TitleShort-term effects of cannabinoids in patients with HIV-1 infection: a randomized, placebo-controlled clinical trial.
Author(s)Abrams DI, Hilton JF, Leiser RJ, Shade SB, Elbeik TA, Aweeka FT, Benowitz NL, Bredt BM, Kosel B, Aberg JA, Deeks SG, Mitchell TF, Mulligan K, Bacchetti P, McCune JM, Schambelan M
Journal, Volume, IssueAnnals of Internal Medicine 2003;139(4):258-266
Major outcome(s)Cannabis and THC had no significant effect on HI virus load and on CD4+ and CD8+ cell count
 
IndicationHIV/AIDSAbstract
MedicationCannabis;Delta-9-THC

Background: Cannabinoid use could potentially alter HIV RNA levels by two mechanisms: immune modulation or cannabinoid–protease inhibitor interactions (because both share cytochrome P-450 metabolic pathways).

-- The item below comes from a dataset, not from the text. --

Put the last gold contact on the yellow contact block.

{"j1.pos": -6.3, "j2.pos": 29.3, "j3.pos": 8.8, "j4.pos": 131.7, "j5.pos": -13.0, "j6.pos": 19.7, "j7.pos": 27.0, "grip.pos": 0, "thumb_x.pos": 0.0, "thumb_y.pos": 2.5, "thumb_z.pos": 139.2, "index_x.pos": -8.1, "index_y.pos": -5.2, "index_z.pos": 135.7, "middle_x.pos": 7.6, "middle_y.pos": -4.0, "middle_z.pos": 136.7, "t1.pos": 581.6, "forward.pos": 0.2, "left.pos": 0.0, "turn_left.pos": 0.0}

Objective: To determine the short-term effects of smoked marijuana on the viral load in HIV-infected patients.
Design: Randomized, placebo-controlled, 21-day intervention trial.


Setting: The inpatient General Clinical Research Center at the San Francisco General Hospital, San Francisco, California.


Participants: 67 patients with HIV-1 infection.


Intervention: Participants were randomly assigned to a 3.95%-tetrahydrocannabinol marijuana cigarette, a 2.5-mg dronabinol (delta-9-tetrahydrocannabinol) capsule, or a placebo capsule three times daily before meals.
Measurements: HIV RNA levels, CD4+ and CD8+ cell subsets, and pharmacokinetic analyses of the protease inhibitors.


Results: 62 study participants were eligible for the primary end point (marijuana group, 20 patients; dronabinol group, 22 patients; and placebo group, 20 patients). Baseline HIV RNA level was less than 50 copies/mL for 36 participants (58%), and the median CD4+ cell count was 340 x 109 cells/L.

When adjusted for baseline variables, the estimated average effect versus placebo on change in log10 viral load from baseline to day 21 was -0.07 (95% CI, -0.30 to 0.13) for marijuana and -0.04 (CI, -0.20 to 0.14) for dronabinol. The adjusted average changes in viral load in marijuana and dronabinol relative to placebo were -15% (CI, -50% to 34%) and -8% (CI, -37% to 37%), respectively.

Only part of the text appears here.